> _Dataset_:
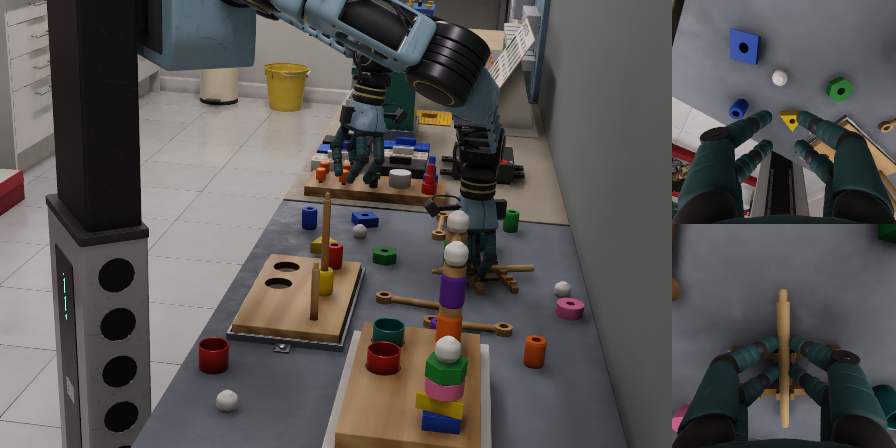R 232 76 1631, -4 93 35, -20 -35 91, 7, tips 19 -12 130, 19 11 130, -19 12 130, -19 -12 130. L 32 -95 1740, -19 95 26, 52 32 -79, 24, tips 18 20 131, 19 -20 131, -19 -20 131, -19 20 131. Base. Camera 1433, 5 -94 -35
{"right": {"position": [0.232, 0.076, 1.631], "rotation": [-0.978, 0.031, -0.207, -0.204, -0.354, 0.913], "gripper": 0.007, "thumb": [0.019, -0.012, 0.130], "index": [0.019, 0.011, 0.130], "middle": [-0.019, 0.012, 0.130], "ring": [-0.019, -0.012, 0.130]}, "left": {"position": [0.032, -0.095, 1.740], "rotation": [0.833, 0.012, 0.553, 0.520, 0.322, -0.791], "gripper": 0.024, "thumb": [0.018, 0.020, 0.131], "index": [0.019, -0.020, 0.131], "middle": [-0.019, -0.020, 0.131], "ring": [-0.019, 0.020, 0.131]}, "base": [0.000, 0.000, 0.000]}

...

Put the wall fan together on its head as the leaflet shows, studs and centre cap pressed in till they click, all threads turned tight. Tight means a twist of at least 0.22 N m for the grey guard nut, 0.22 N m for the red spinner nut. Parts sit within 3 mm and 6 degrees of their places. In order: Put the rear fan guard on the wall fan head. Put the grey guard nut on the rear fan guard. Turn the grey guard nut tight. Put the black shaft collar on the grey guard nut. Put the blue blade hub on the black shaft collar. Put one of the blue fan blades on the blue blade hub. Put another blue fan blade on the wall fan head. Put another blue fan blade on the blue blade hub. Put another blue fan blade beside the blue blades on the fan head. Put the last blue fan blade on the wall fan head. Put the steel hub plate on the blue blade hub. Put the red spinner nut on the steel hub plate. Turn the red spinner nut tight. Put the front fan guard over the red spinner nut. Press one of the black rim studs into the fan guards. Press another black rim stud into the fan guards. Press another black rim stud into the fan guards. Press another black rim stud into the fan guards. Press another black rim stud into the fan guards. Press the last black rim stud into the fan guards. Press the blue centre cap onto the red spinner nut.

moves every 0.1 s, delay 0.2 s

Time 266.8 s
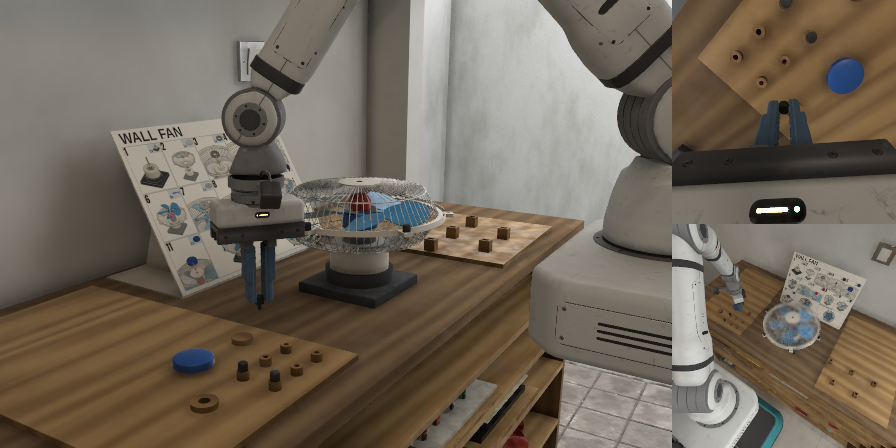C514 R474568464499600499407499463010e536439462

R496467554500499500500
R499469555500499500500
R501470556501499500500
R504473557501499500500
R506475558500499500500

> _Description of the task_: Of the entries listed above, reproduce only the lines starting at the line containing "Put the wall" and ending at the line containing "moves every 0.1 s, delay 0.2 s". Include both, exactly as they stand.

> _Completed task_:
Put the wall fan together on its head as the leaflet shows, studs and centre cap pressed in till they click, all threads turned tight. Tight means a twist of at least 0.22 N m for the grey guard nut, 0.22 N m for the red spinner nut. Parts sit within 3 mm and 6 degrees of their places. In order: Put the rear fan guard on the wall fan head. Put the grey guard nut on the rear fan guard. Turn the grey guard nut tight. Put the black shaft collar on the grey guard nut. Put the blue blade hub on the black shaft collar. Put one of the blue fan blades on the blue blade hub. Put another blue fan blade on the wall fan head. Put another blue fan blade on the blue blade hub. Put another blue fan blade beside the blue blades on the fan head. Put the last blue fan blade on the wall fan head. Put the steel hub plate on the blue blade hub. Put the red spinner nut on the steel hub plate. Turn the red spinner nut tight. Put the front fan guard over the red spinner nut. Press one of the black rim studs into the fan guards. Press another black rim stud into the fan guards. Press another black rim stud into the fan guards. Press another black rim stud into the fan guards. Press another black rim stud into the fan guards. Press the last black rim stud into the fan guards. Press the blue centre cap onto the red spinner nut.

moves every 0.1 s, delay 0.2 s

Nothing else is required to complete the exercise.